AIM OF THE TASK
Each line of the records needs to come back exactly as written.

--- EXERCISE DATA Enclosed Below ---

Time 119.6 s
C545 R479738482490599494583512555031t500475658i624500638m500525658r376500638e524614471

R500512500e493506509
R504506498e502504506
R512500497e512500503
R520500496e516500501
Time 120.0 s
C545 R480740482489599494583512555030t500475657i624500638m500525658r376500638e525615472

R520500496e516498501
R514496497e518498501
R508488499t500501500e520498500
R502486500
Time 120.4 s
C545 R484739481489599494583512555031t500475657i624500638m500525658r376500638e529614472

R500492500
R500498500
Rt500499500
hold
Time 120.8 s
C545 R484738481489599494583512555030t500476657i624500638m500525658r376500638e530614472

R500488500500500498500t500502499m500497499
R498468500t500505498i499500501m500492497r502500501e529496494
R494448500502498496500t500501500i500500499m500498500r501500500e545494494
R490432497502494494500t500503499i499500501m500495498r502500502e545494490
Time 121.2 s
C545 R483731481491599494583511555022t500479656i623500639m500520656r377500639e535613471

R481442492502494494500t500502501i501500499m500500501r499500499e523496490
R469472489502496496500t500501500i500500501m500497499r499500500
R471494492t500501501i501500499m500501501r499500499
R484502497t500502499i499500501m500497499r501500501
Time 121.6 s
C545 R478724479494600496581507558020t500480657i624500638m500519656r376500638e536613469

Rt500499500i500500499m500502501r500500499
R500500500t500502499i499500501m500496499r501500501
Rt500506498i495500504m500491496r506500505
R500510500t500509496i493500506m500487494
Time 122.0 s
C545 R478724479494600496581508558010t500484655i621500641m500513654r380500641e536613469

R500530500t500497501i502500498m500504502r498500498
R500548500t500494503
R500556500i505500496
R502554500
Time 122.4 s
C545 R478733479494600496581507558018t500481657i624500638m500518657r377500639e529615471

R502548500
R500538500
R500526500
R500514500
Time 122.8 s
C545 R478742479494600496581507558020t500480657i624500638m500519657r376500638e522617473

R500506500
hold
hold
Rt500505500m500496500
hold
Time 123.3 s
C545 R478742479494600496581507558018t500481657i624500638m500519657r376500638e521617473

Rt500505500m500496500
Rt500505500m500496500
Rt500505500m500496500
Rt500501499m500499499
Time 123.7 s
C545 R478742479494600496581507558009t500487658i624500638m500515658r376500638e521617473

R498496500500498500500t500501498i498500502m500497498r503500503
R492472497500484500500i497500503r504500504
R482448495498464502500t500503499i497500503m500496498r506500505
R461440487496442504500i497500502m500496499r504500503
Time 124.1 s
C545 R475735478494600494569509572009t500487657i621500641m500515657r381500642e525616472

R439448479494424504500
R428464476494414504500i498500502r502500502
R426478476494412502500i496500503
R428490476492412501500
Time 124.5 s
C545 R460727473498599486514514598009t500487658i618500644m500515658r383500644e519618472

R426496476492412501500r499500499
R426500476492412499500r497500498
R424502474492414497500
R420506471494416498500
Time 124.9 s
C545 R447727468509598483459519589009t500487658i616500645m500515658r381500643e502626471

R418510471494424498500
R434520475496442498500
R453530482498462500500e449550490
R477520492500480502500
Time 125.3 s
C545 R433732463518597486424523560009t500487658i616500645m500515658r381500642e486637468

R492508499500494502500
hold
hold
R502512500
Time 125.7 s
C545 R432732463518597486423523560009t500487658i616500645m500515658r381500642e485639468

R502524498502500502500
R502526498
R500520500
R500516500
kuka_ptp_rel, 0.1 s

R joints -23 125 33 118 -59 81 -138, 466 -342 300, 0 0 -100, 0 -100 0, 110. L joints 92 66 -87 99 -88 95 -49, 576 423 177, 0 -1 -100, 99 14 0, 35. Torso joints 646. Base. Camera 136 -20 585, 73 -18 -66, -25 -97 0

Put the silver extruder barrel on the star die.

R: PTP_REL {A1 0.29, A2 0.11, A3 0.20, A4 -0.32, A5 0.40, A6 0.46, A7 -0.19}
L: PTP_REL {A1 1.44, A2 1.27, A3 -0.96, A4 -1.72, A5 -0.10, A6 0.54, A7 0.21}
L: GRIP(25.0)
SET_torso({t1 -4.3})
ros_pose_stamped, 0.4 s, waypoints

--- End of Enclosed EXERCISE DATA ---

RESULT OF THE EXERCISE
Time 119.6 s
C545 R479738482490599494583512555031t500475658i624500638m500525658r376500638e524614471

R500512500e493506509
R504506498e502504506
R512500497e512500503
R520500496e516500501
Time 120.0 s
C545 R480740482489599494583512555030t500475657i624500638m500525658r376500638e525615472

R520500496e516498501
R514496497e518498501
R508488499t500501500e520498500
R502486500
Time 120.4 s
C545 R484739481489599494583512555031t500475657i624500638m500525658r376500638e529614472

R500492500
R500498500
Rt500499500
hold
Time 120.8 s
C545 R484738481489599494583512555030t500476657i624500638m500525658r376500638e530614472

R500488500500500498500t500502499m500497499
R498468500t500505498i499500501m500492497r502500501e529496494
R494448500502498496500t500501500i500500499m500498500r501500500e545494494
R490432497502494494500t500503499i499500501m500495498r502500502e545494490
Time 121.2 s
C545 R483731481491599494583511555022t500479656i623500639m500520656r377500639e535613471

R481442492502494494500t500502501i501500499m500500501r499500499e523496490
R469472489502496496500t500501500i500500501m500497499r499500500
R471494492t500501501i501500499m500501501r499500499
R484502497t500502499i499500501m500497499r501500501
Time 121.6 s
C545 R478724479494600496581507558020t500480657i624500638m500519656r376500638e536613469

Rt500499500i500500499m500502501r500500499
R500500500t500502499i499500501m500496499r501500501
Rt500506498i495500504m500491496r506500505
R500510500t500509496i493500506m500487494
Time 122.0 s
C545 R478724479494600496581508558010t500484655i621500641m500513654r380500641e536613469

R500530500t500497501i502500498m500504502r498500498
R500548500t500494503
R500556500i505500496
R502554500
Time 122.4 s
C545 R478733479494600496581507558018t500481657i624500638m500518657r377500639e529615471

R502548500
R500538500
R500526500
R500514500
Time 122.8 s
C545 R478742479494600496581507558020t500480657i624500638m500519657r376500638e522617473

R500506500
hold
hold
Rt500505500m500496500
hold
Time 123.3 s
C545 R478742479494600496581507558018t500481657i624500638m500519657r376500638e521617473

Rt500505500m500496500
Rt500505500m500496500
Rt500505500m500496500
Rt500501499m500499499
Time 123.7 s
C545 R478742479494600496581507558009t500487658i624500638m500515658r376500638e521617473

R498496500500498500500t500501498i498500502m500497498r503500503
R492472497500484500500i497500503r504500504
R482448495498464502500t500503499i497500503m500496498r506500505
R461440487496442504500i497500502m500496499r504500503
Time 124.1 s
C545 R475735478494600494569509572009t500487657i621500641m500515657r381500642e525616472

R439448479494424504500
R428464476494414504500i498500502r502500502
R426478476494412502500i496500503
R428490476492412501500
Time 124.5 s
C545 R460727473498599486514514598009t500487658i618500644m500515658r383500644e519618472

R426496476492412501500r499500499
R426500476492412499500r497500498
R424502474492414497500
R420506471494416498500
Time 124.9 s
C545 R447727468509598483459519589009t500487658i616500645m500515658r381500643e502626471

R418510471494424498500
R434520475496442498500
R453530482498462500500e449550490
R477520492500480502500
Time 125.3 s
C545 R433732463518597486424523560009t500487658i616500645m500515658r381500642e486637468

R492508499500494502500
hold
hold
R502512500
Time 125.7 s
C545 R432732463518597486423523560009t500487658i616500645m500515658r381500642e485639468

R502524498502500502500
R502526498
R500520500
R500516500
kuka_ptp_rel, 0.1 s

R joints -23 125 33 118 -59 81 -138, 466 -342 300, 0 0 -100, 0 -100 0, 110. L joints 92 66 -87 99 -88 95 -49, 576 423 177, 0 -1 -100, 99 14 0, 35. Torso joints 646. Base. Camera 136 -20 585, 73 -18 -66, -25 -97 0

Put the silver extruder barrel on the star die.

R: PTP_REL {A1 0.29, A2 0.11, A3 0.20, A4 -0.32, A5 0.40, A6 0.46, A7 -0.19}
L: PTP_REL {A1 1.44, A2 1.27, A3 -0.96, A4 -1.72, A5 -0.10, A6 0.54, A7 0.21}
L: GRIP(25.0)
SET_torso({t1 -4.3})
ros_pose_stamped, 0.4 s, waypoints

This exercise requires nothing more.